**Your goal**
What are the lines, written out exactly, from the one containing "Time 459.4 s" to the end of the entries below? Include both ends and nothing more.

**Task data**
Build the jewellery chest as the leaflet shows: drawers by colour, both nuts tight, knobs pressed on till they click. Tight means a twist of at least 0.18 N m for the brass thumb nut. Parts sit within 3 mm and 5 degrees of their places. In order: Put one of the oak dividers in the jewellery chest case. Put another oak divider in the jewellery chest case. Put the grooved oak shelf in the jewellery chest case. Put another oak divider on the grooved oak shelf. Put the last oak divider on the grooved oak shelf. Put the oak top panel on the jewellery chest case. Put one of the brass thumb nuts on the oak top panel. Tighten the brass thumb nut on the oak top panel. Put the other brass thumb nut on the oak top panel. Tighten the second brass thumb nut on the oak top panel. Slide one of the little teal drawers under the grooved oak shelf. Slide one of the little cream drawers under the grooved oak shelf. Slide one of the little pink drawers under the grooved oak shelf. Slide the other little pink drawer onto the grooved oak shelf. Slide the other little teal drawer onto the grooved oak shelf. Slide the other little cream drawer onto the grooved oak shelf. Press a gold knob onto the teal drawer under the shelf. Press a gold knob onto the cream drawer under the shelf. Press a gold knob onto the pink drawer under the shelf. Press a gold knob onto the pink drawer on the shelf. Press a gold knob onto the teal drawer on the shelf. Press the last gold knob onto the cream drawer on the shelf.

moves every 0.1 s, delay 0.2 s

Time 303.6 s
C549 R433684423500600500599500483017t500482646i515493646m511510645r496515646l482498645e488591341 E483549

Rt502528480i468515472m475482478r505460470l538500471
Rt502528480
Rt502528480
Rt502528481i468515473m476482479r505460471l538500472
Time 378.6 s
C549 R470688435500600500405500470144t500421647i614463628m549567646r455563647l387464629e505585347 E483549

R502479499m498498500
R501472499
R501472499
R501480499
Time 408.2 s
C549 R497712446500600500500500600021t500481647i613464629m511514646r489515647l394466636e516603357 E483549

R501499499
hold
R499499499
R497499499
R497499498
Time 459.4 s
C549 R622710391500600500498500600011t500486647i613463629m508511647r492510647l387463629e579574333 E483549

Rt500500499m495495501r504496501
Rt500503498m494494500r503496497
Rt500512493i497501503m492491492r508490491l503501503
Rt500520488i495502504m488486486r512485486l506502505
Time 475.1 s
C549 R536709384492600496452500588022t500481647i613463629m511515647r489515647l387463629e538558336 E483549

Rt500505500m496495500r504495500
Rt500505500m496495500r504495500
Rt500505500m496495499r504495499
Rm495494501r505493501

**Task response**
Time 459.4 s
C549 R622710391500600500498500600011t500486647i613463629m508511647r492510647l387463629e579574333 E483549

Rt500500499m495495501r504496501
Rt500503498m494494500r503496497
Rt500512493i497501503m492491492r508490491l503501503
Rt500520488i495502504m488486486r512485486l506502505
Time 475.1 s
C549 R536709384492600496452500588022t500481647i613463629m511515647r489515647l387463629e538558336 E483549

Rt500505500m496495500r504495500
Rt500505500m496495500r504495500
Rt500505500m496495499r504495499
Rm495494501r505493501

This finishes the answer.